I Was A Teenage Serial Killer (1994)

How can I even begin to describe I Was A Teenage Serial Killer? A triumph in riot grrrl feminism, Sarah Jacobson allows the unsung teenage girl a chance she rarely gets in cinema: the opportunity to inflict the type of violence usually reserved for men. The title pretty much explains the plot, but there’s something so breathtaking about such a small film. Seeing a teenage girl express her rage so brazenly made me really emotional. Film allows us to confront our darkest feelings in a healthy way, and I Was A Teenage Serial Killer is a prime example of this. This is a movie that hears the pleas and frustrations of women everywhere and gives the most extreme outlet for it. It’s wonderful. It also curb stomps the “not all men” ideology, which is reason alone to give it a watch. I adore just about every second of this one and Sarah Jacobson is my personal hero. I Was A Teenage Serial Killer is available for free on Tubi.

Superstar: The Karen Carpenter Story (1987)

Remember at the start of this piece when I mentioned that one of these is banned from theatres? Well folks, this is the one. Superstar: The Karen Carpenter Story comes from Todd “let’s do it baby I know the law” Haynes. The film depicts the life of Singer Karen Carpenter told entirely through Barbie dolls. If you're wondering why the film has been almost entirely wiped off the face of the earth, Haynes used copyrighted music from the Carpenters, and when Karen’s brother Richard caught wind of this, he sued Haynes. One can also assume Richard pursued legal action because the film is just plain creepy. Did I mention that Haynes skinned the barbies to make them look emaciated? Because he did that, just so you know. While the film may be infamous, it still remains a harrowing, yet moving depiction of how mental illness can destroy a person’s life. Karen Carpenter struggled with severe anorexia, and it ultimately killed her. Haynes pulls no punches. Many have said this, but Superstar is one of the most successful biopics because it is not concerned with turning the subject’s life into a neat little package. Haynes set out to tell the real story, and he succeeded. As I’ve mentioned, Superstar is almost impossible to find, but it may or may not be available somewhere on the internet right now. If you happen to find it, maye don’t spread it around so as to not alert Mr. Carpenter.

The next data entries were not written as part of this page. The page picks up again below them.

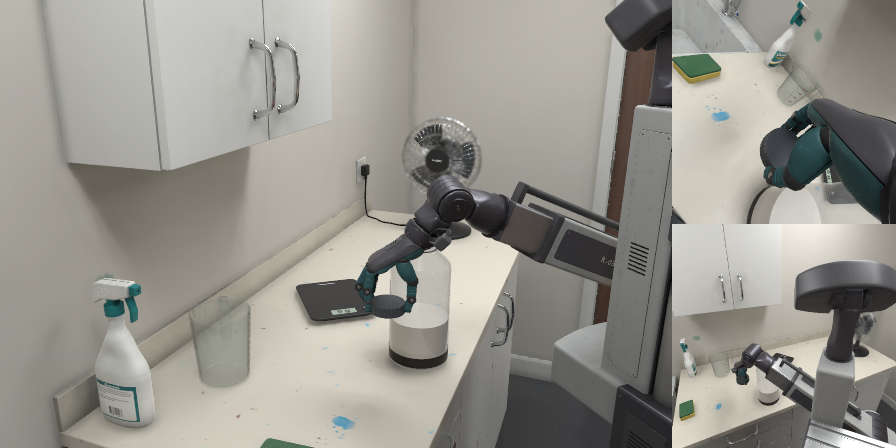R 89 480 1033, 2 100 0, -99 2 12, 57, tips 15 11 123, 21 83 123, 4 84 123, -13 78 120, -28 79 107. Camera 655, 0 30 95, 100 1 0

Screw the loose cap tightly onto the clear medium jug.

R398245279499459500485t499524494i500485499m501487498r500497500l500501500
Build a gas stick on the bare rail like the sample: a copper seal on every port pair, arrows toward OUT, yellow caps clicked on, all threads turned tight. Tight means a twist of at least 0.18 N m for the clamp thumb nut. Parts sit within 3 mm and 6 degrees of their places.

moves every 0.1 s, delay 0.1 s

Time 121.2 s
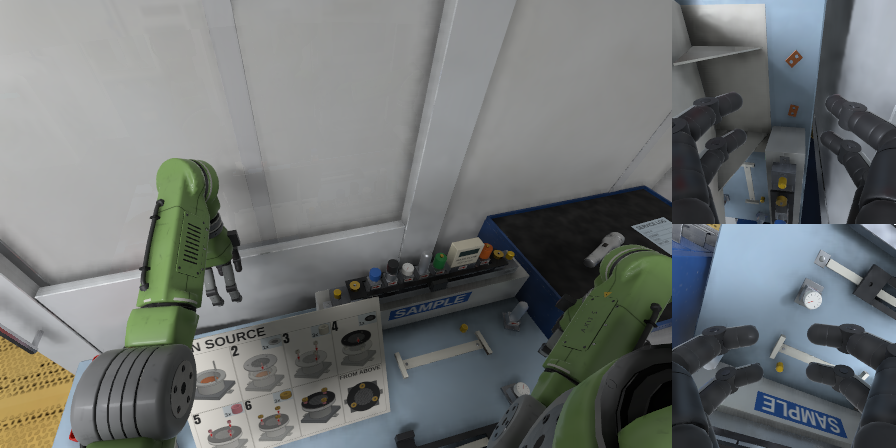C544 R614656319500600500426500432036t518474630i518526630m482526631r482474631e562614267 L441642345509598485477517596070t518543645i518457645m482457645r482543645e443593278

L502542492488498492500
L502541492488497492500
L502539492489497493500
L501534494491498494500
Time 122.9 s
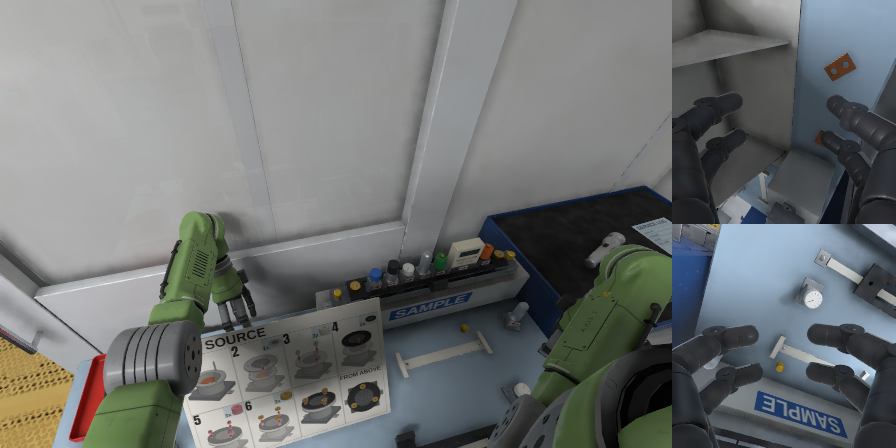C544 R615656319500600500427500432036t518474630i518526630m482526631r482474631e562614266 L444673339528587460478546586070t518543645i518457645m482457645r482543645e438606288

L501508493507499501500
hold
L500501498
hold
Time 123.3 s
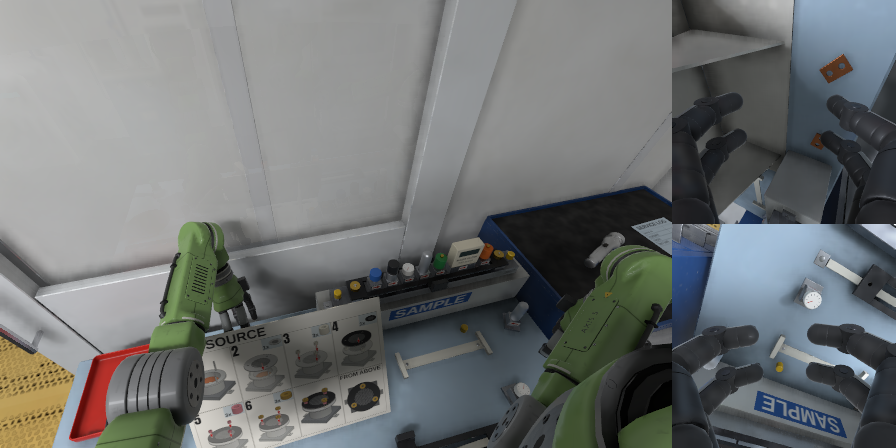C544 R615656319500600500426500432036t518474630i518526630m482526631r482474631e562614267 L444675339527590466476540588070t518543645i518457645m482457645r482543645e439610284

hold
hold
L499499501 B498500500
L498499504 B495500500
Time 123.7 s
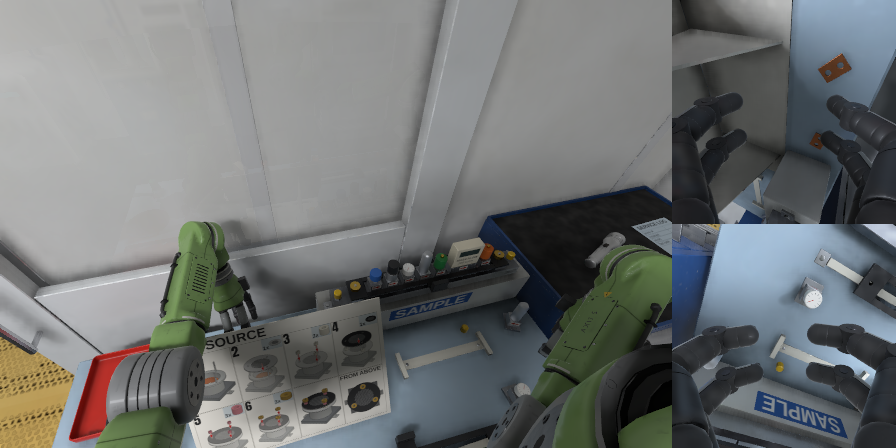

So there you have it folks. I love all of these shorts, and I promise you’ll at least find them interesting. So grab your warm drink of choice, turn down the lights, and relax by watching Todd Haynes play with skinned Barbie dolls. Who knows? You might end up on a weird short film rabbit hole like I did, and then you too can write an article about your favorites. Anyway, I hope you find these as wonderfully odd as I did. A happy spooky season to all and to all a good night!